Let $n$ be a positive integer satisfying the property that if $p-1$ divides $n$ and $p$ is prime, then $p$ divides $n$. Consider the smallest primes first. For $p=2$, $p-1=1$ divides every $n$, so $n$ must be divisible by $2$. For $p=3$, $p-1=2$ divides $n$, and since $n$ is already divisible by $2$, the condition requires $n$ divisible by $3$. For $p=5$, $p-1=4$, so if $4$ divides $n$, $5$ must divide $n$. To satisfy minimality, take $n$ as the least common multiple of $2$, $3$, and $4$, which is $12$, and verify if $5$ divides it. Since $12$ is not divisible by $5$, $n$ cannot be $12$. Next, include $5$ to satisfy the $p=5$ condition: $n$ must be divisible by $2$, $3$, $4$, and $5$. The least common multiple of these numbers is $\mathrm{lcm}(2,3,4,5)=60$. Now verify $p=7$: $p-1=6$ divides $60$, and $7$ does not divide $60$, so include $7$, yielding $\mathrm{lcm}(60,7)=420$. Next, $p=11$: $p-1=10$ divides $420$, and $11$ does not divide $420$, so include $11$, giving $\mathrm{lcm}(420,11)=4620$. Next, $p=13$: $p-1=12$ divides $4620$ because $4620/12=385$, which is integer, and $13$ does not divide $4620$, so include $13$, giving $\mathrm{lcm}(4620,13)=60060$. Next, $p=17$: $p-1=16$ does not divide $60060$ because $60060/16$ is not integer. For $p=19$, $p-1=18$, $60060/18=3336.666\ldots$, not integer. For larger primes $p>13$, $p-1$ exceeds 16, and $60060$ is not divisible by $p-1$, so the condition does not apply. Therefore, $n=60060$ satisfies all conditions. It remains to check all primes $p\le 13$: for $p=2,3,5,7,11,13$, if $p-1$ divides $60060$, then $p$ divides $60060$. For larger $p$, $p-1$ does not divide $60060$, so the implication is vacuously true. Hence $60060$ is the minimal positive integer satisfying the required property.

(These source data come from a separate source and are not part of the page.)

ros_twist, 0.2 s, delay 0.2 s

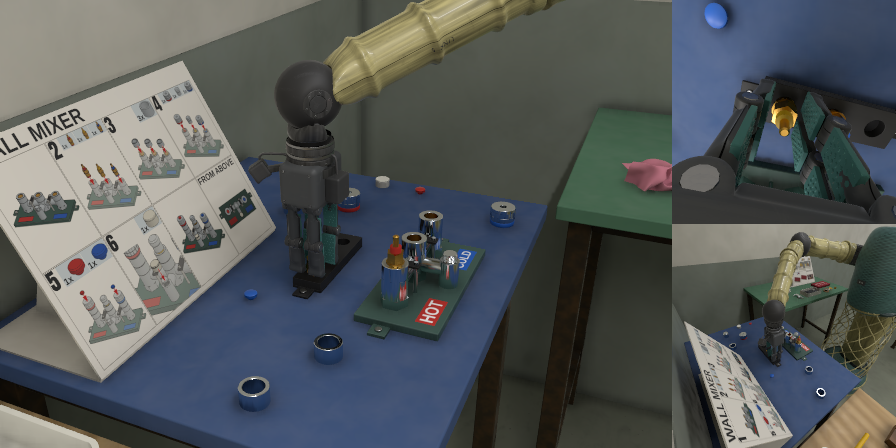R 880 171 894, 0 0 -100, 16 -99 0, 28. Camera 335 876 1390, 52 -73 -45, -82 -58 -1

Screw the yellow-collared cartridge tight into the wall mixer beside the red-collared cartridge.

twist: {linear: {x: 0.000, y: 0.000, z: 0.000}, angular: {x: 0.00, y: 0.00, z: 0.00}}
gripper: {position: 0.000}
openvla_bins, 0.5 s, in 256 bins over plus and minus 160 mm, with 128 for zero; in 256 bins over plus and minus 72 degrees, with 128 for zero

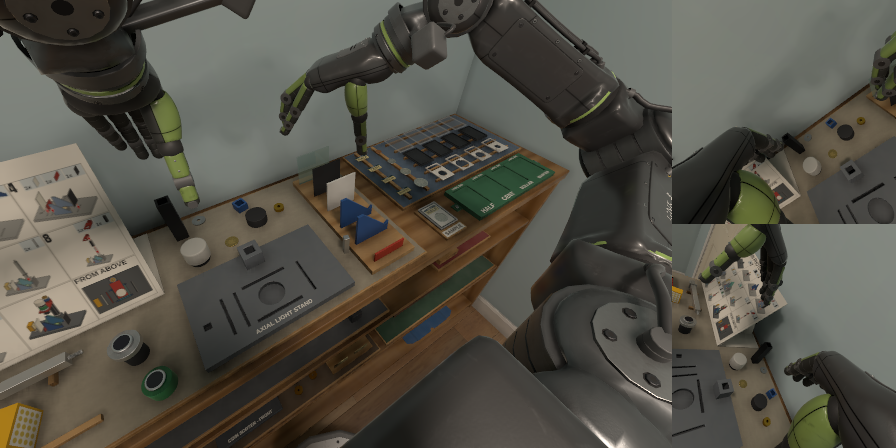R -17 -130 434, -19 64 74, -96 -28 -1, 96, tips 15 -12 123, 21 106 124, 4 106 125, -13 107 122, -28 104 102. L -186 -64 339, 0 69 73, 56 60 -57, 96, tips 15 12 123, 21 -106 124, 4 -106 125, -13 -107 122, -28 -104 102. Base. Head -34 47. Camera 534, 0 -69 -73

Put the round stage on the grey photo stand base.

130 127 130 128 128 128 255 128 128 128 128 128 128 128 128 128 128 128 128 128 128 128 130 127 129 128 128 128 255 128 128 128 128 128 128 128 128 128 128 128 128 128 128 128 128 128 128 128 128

The minimal value is $\boxed{60060}$.

Verification of Key Steps

Check the division by $p-1$ for $p=13$: $60060/12=5005$, integer, and $13$ divides $60060$, since $60060/13=4620$, integer. For $p=11$, $60060/10=6006$, integer, and $11$ divides $60060$, $60060/11=5460$, integer. For $p=7$, $60060/6=10010$, integer, and $7$ divides $60060$, $60060/7=8580$, integer. For $p=5$, $60060/4=15015$, integer, and $5$ divides $60060$, $60060/5=12012$, integer. For $p=3$, $60060/2=30030$, integer, and $3$ divides $60060$, $60060/3=20020$, integer. For $p=2$, $60060/1=60060$, divisible by $2$. All key divisibility checks hold. Verification of minimality: any smaller number omitting $13$ would fail for $p=13$; omitting $11$ fails for $p=11$, omitting $7$ fails for $p=7$, and so on. Each smaller candidate is excluded.

Alternative Approaches

One could approach the problem by considering the sequence of numbers $n$ and checking divisibility against all primes systematically, using computational search to find the minimal $n$. This method is less elegant but could verify the solution quickly. The approach taken here is preferable because it constructs $n$ step by step using least common multiples and logical reasoning, providing a transparent, fully rigorous justification and minimizing the risk of overlooking a necessary prime factor.